Tips for an Autism Friendly Christmas

In our house Christmas is a huge event and lasts throughout December. We have found ways to manage the festive season so we can all enjoy it and nobody misses out. This is an ongoing process and I am still finding ways to adapt things that have proved to be an issue in the past.

Familiar traditions are easier to manage than new ones as although not part of every day routine they have come to understand and expect them. We make sure in the build up we talk about our traditions and get them used to the idea of the changes approaching.

We make sure we update our visual timetables so they have visual warnings of what we are doing so any changes don’t come as a surprise. Changes to school routines seem to have the biggest impact and are the hardest to manage, I make a list of all the things school have told us about and make sure the list is displayed and calendars filled in with dates for Christmas plays, visits, Christmas dinner at school etc. I just have to hope the school don’t throw in any last minute changes that we haven’t prepared for.

When planning Christmas days out to see Father Christmas or a Christmas market I research the venue in advance so I can plan the day out before we go.
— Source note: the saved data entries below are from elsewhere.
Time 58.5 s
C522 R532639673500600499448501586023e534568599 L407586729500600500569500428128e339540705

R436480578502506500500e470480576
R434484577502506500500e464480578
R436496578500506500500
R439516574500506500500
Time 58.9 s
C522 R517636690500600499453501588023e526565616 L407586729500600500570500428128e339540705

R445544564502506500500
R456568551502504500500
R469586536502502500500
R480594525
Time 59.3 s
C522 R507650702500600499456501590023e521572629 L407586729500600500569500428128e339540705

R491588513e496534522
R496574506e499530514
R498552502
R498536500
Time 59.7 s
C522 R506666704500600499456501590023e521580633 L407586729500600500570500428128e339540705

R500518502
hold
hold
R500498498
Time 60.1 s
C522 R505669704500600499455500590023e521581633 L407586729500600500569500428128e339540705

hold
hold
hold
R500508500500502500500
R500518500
I print out as many photographs as I can so I can show them to the children to prepare them so they know what to expect. I also look at where the car park or exit is in case we have to leave quickly or take a break because it gets too much.
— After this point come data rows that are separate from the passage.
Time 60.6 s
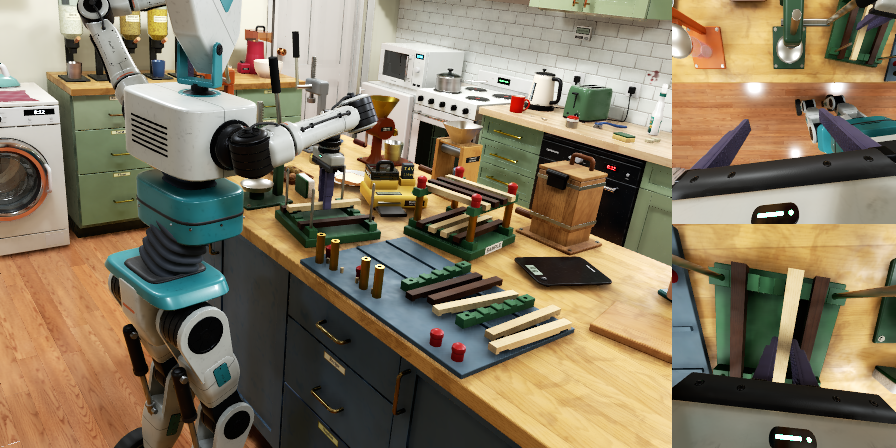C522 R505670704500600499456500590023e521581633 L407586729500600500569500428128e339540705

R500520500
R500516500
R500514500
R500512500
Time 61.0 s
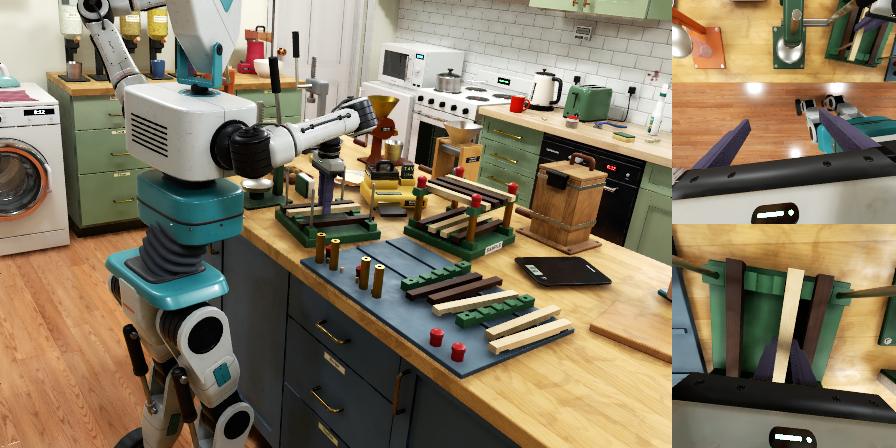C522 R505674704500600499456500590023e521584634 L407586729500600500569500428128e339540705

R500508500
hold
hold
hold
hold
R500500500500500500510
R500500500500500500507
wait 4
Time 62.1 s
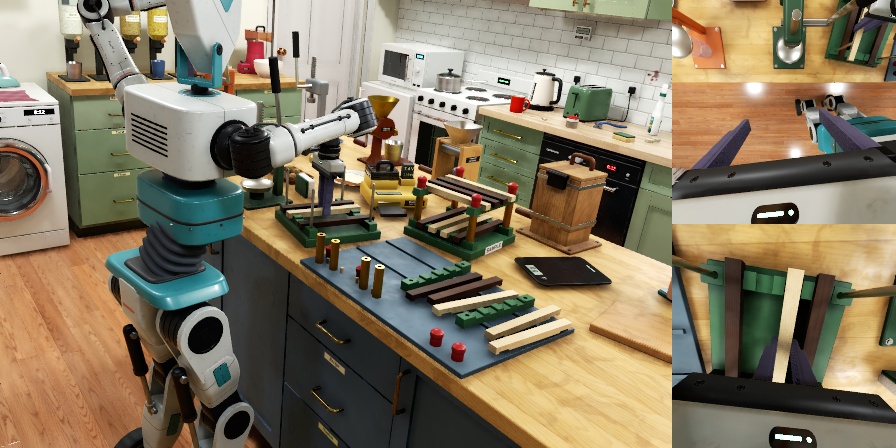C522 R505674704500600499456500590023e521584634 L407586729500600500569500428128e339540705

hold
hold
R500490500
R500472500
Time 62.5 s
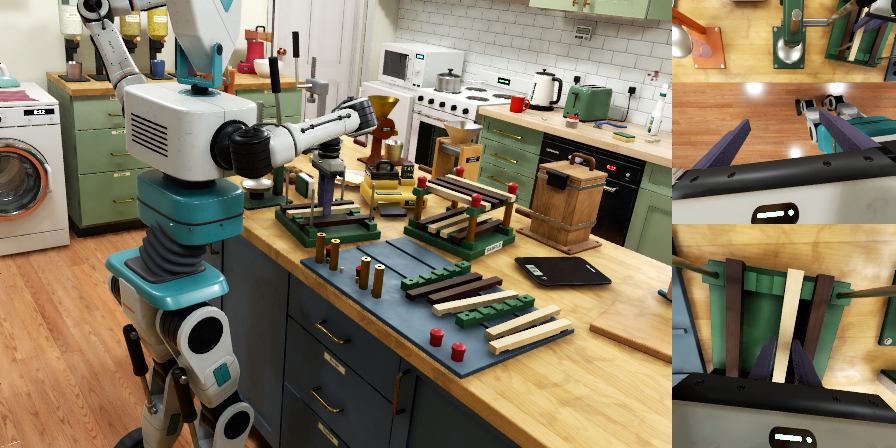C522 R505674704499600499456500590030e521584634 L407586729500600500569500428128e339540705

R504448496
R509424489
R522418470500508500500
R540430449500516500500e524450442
We have a lot of Christmas decorations, we put them up early and add to the gradually so it is not too overwhelming. We start with the old familiar decoraions in the main living room and lights on the front of the house. We add to the other rooms on different days before introducing any new decorations.

I used to find any Christmas activities at home would be overwhelming even if they wanted to take part in them. We have had to adapt traditions over the years and break things down into little steps. Sometimes things that they would usually cope with become more difficult due to the amount of pressure the change of routine brings. Baking for some reason was always a huge trigger. We don’t try and bake with all three children at once we let each take a turn on their own and each child adds one part of the ingredients. We make sure there is a big gap between baking and any icing and decorating. This way they can take part in the activities as they are in small enough doses.

We take a similar approach on Christmas eve, we used to cram all the little traditions into the hour before bed and it was all too much. We now spread all the little traditions out over the day so the reindeer food and Santa signs go out in the morning, the stockings get hung before we eat dinner so the final step of leaving the mince pie out is the only thing left to do immediately before bed.

Sensory toys are a vital tool in our house all year round. I ensure there are always plenty on hand over the festive period and we include plenty of time for sensory time to calm everyone from the busy festive activities. Faye in particular loves themes and things matching themes so I buy lots of Christmas themed sensory toys for her. Luckily the last few years it has been easier to find some lovely items from Christmas chew necklaces, Christmas squishies and rubber tactile toys to the gorgeous Squishmallow pillows. Fake snow makes a lovely sensory activity either the ready made powder kind or making your own with bicarbonate of soda and shaving foam.

We will continue to adjust things as we go along as we don’t always get it right. My task this year is to adapt the party games at our North Pole tea party as they are always a flash point.